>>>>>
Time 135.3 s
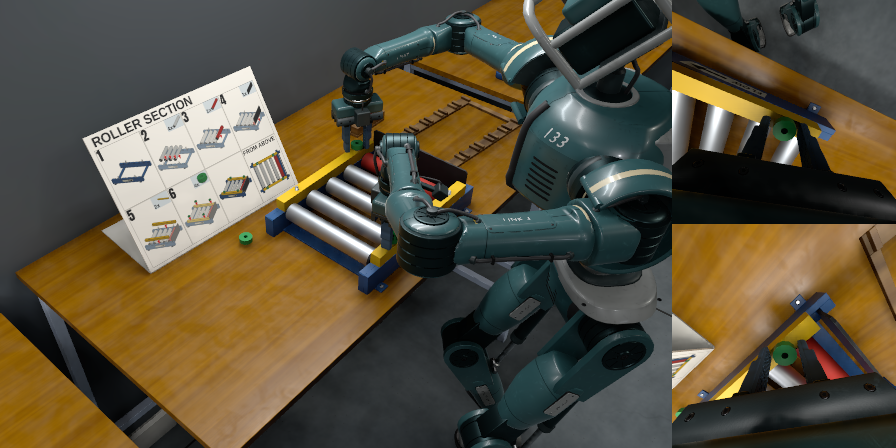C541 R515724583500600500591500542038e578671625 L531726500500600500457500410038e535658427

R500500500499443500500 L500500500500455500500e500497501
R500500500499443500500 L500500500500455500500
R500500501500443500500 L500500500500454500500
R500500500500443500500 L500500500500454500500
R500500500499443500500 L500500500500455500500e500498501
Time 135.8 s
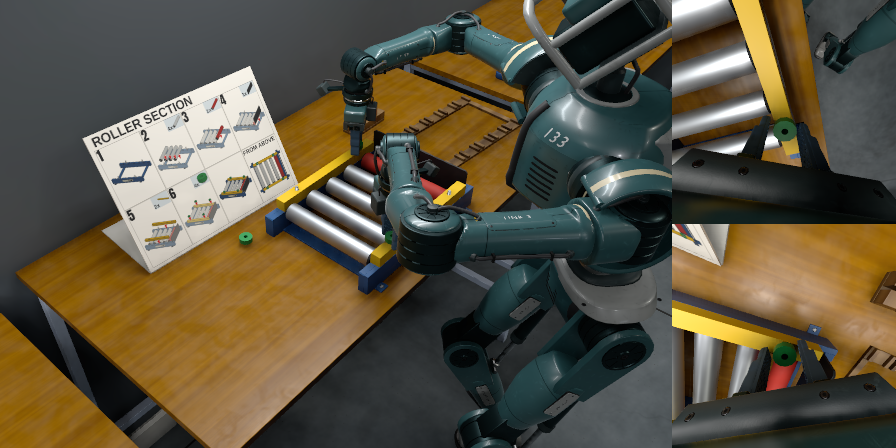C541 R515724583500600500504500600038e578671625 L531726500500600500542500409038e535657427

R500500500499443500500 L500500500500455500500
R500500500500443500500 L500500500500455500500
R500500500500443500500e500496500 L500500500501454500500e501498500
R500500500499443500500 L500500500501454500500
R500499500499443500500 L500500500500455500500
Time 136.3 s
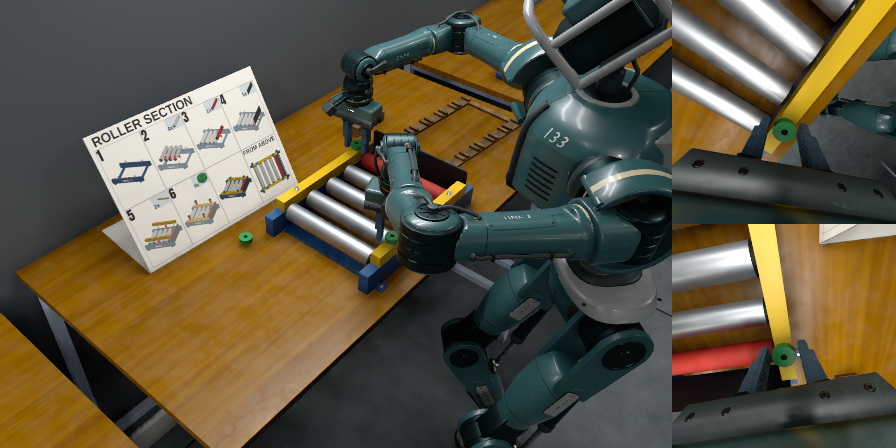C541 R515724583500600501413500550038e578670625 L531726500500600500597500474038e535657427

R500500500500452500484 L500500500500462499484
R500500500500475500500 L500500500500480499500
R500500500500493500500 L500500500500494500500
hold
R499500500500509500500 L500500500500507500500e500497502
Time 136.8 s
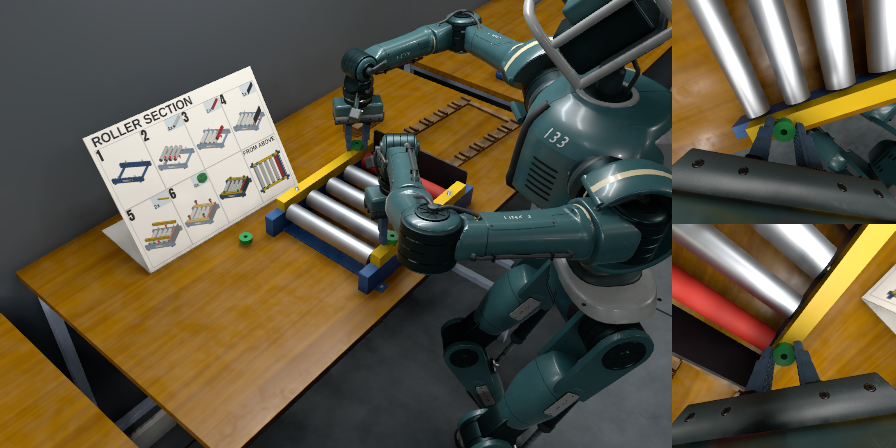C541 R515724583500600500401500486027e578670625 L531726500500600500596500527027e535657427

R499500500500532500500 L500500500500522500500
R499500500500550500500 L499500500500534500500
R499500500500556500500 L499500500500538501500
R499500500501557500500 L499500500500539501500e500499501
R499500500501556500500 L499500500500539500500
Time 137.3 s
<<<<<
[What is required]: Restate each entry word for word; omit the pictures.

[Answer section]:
Time 135.3 s
C541 R515724583500600500591500542038e578671625 L531726500500600500457500410038e535658427

R500500500499443500500 L500500500500455500500e500497501
R500500500499443500500 L500500500500455500500
R500500501500443500500 L500500500500454500500
R500500500500443500500 L500500500500454500500
R500500500499443500500 L500500500500455500500e500498501
Time 135.8 s
C541 R515724583500600500504500600038e578671625 L531726500500600500542500409038e535657427

R500500500499443500500 L500500500500455500500
R500500500500443500500 L500500500500455500500
R500500500500443500500e500496500 L500500500501454500500e501498500
R500500500499443500500 L500500500501454500500
R500499500499443500500 L500500500500455500500
Time 136.3 s
C541 R515724583500600501413500550038e578670625 L531726500500600500597500474038e535657427

R500500500500452500484 L500500500500462499484
R500500500500475500500 L500500500500480499500
R500500500500493500500 L500500500500494500500
hold
R499500500500509500500 L500500500500507500500e500497502
Time 136.8 s
C541 R515724583500600500401500486027e578670625 L531726500500600500596500527027e535657427

R499500500500532500500 L500500500500522500500
R499500500500550500500 L499500500500534500500
R499500500500556500500 L499500500500538501500
R499500500501557500500 L499500500500539501500e500499501
R499500500501556500500 L499500500500539500500
Time 137.3 s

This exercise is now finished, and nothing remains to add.